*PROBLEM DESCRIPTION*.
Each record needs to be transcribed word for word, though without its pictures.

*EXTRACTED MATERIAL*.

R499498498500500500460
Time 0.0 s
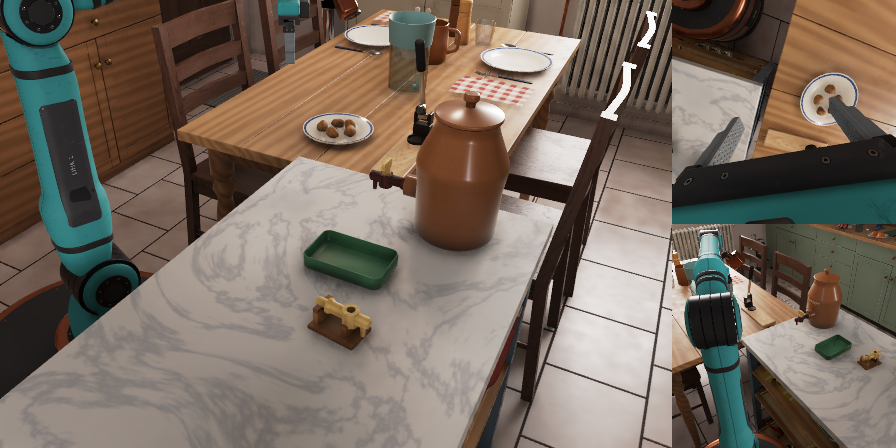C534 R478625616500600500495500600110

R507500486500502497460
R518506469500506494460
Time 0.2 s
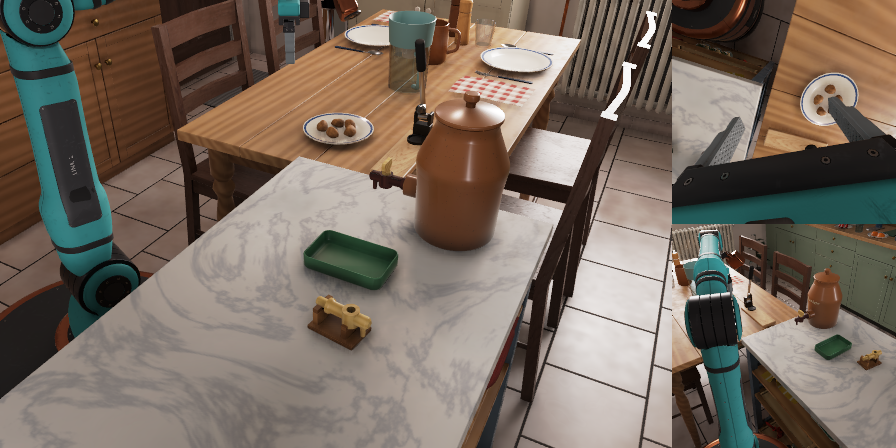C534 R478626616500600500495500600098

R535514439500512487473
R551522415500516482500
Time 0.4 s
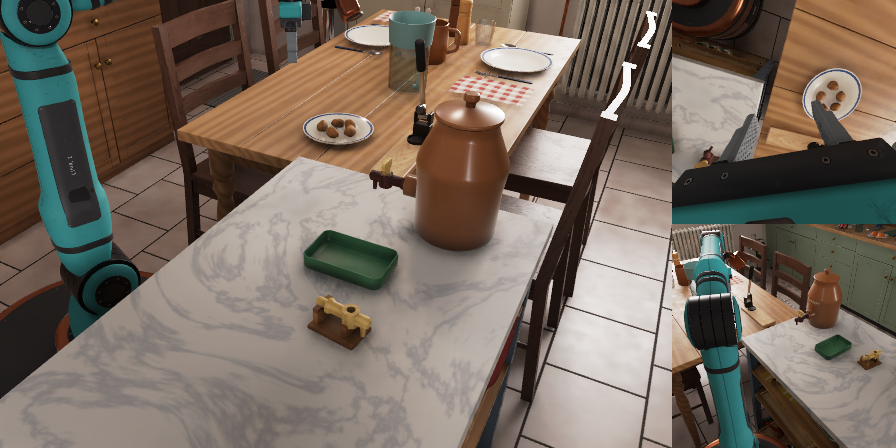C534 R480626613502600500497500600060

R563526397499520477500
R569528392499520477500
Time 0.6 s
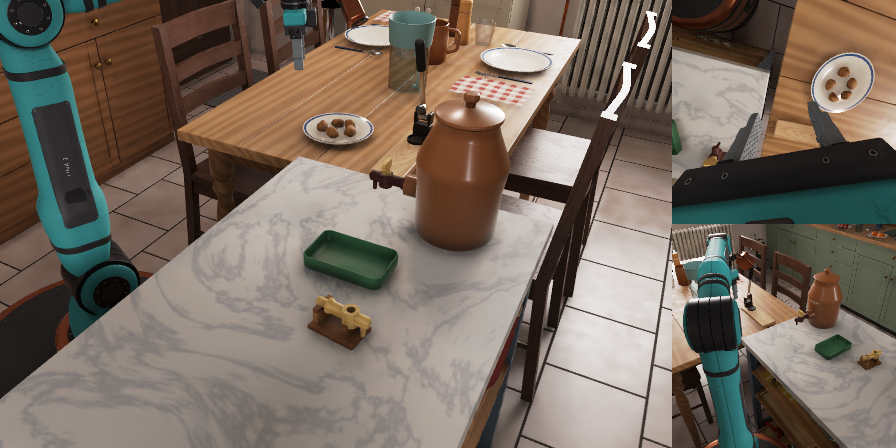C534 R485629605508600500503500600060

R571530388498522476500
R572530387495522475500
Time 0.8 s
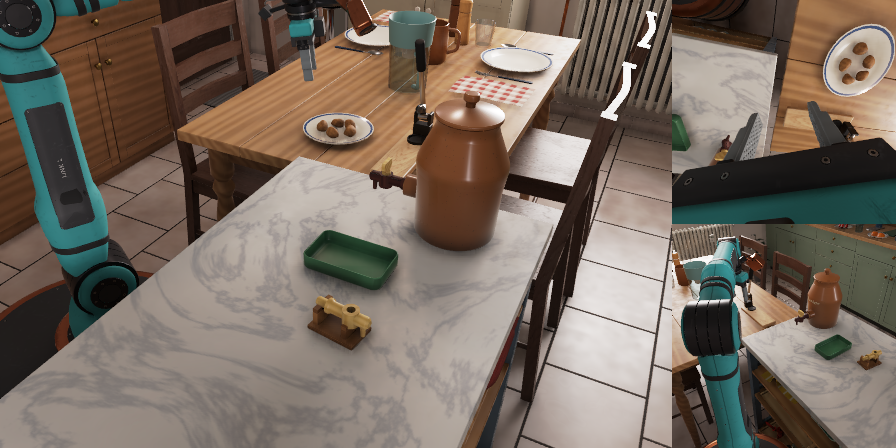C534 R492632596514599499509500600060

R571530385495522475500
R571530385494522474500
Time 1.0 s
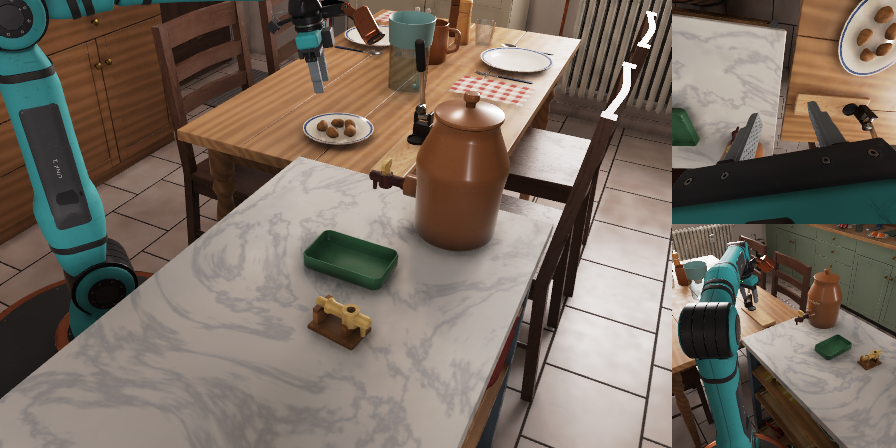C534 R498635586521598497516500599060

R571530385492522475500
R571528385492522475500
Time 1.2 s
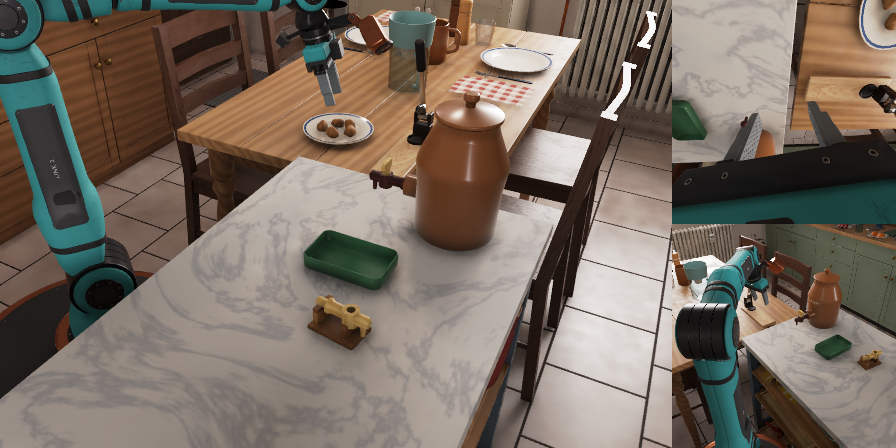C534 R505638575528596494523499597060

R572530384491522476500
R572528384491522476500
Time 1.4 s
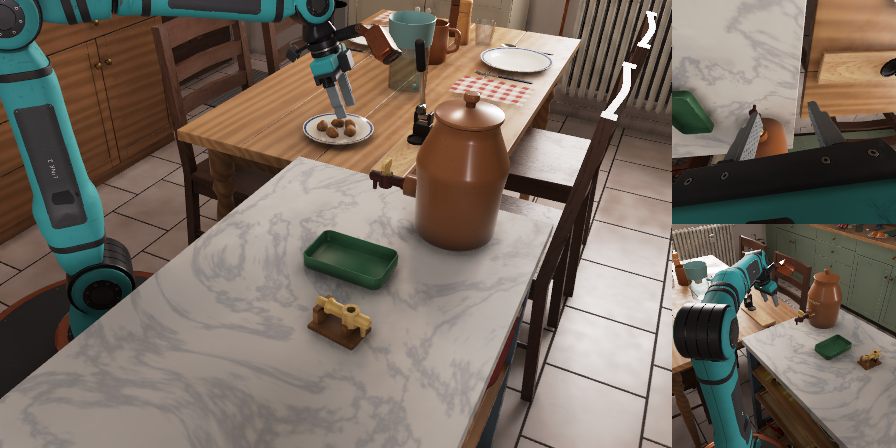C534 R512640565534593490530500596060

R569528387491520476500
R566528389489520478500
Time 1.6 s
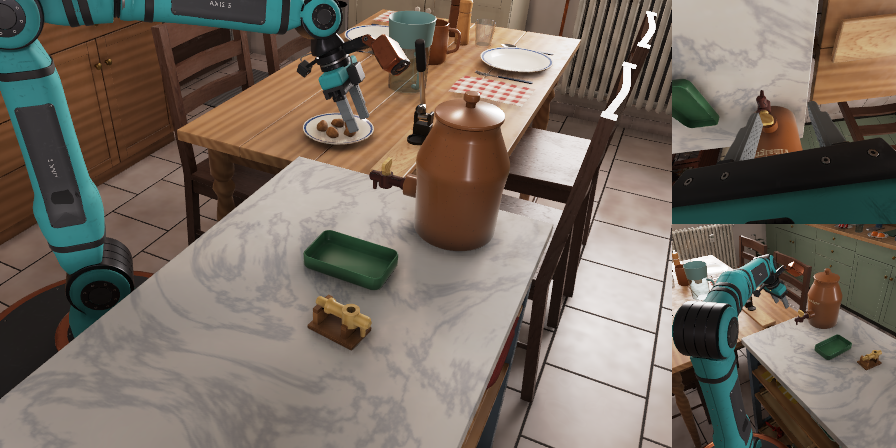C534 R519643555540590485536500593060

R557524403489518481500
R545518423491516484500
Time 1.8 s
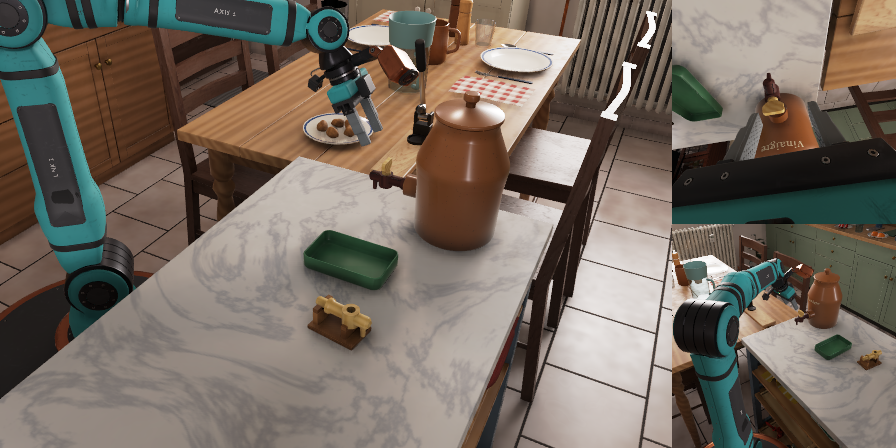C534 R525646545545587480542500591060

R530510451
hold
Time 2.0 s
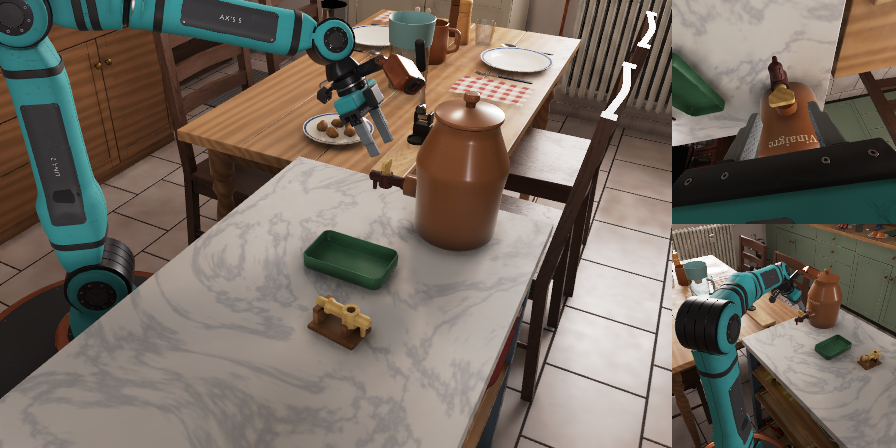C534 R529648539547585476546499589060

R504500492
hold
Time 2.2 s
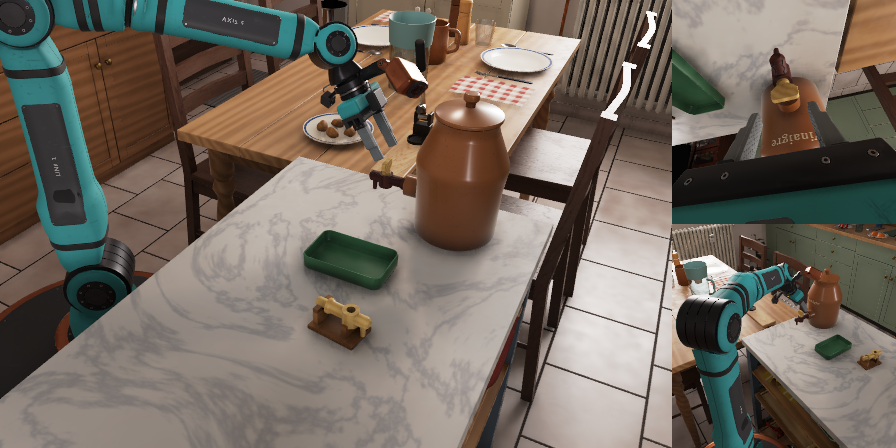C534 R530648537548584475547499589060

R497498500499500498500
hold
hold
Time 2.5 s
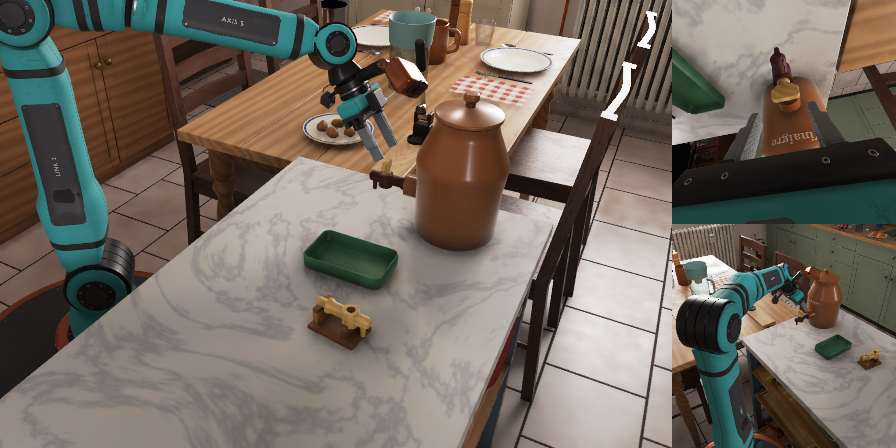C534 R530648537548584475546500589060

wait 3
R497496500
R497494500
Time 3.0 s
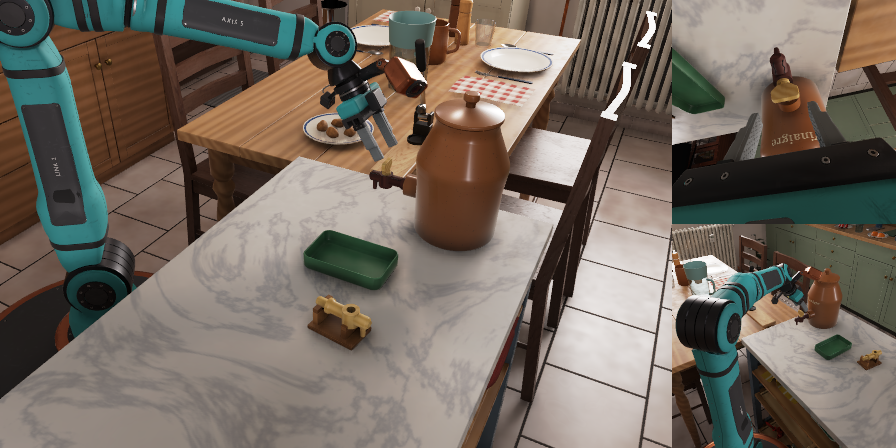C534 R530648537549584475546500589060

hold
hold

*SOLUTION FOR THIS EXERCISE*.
R499498498500500500460
Time 0.0 s
C534 R478625616500600500495500600110

R507500486500502497460
R518506469500506494460
Time 0.2 s
C534 R478626616500600500495500600098

R535514439500512487473
R551522415500516482500
Time 0.4 s
C534 R480626613502600500497500600060

R563526397499520477500
R569528392499520477500
Time 0.6 s
C534 R485629605508600500503500600060

R571530388498522476500
R572530387495522475500
Time 0.8 s
C534 R492632596514599499509500600060

R571530385495522475500
R571530385494522474500
Time 1.0 s
C534 R498635586521598497516500599060

R571530385492522475500
R571528385492522475500
Time 1.2 s
C534 R505638575528596494523499597060

R572530384491522476500
R572528384491522476500
Time 1.4 s
C534 R512640565534593490530500596060

R569528387491520476500
R566528389489520478500
Time 1.6 s
C534 R519643555540590485536500593060

R557524403489518481500
R545518423491516484500
Time 1.8 s
C534 R525646545545587480542500591060

R530510451
hold
Time 2.0 s
C534 R529648539547585476546499589060

R504500492
hold
Time 2.2 s
C534 R530648537548584475547499589060

R497498500499500498500
hold
hold
Time 2.5 s
C534 R530648537548584475546500589060

wait 3
R497496500
R497494500
Time 3.0 s
C534 R530648537549584475546500589060

hold
hold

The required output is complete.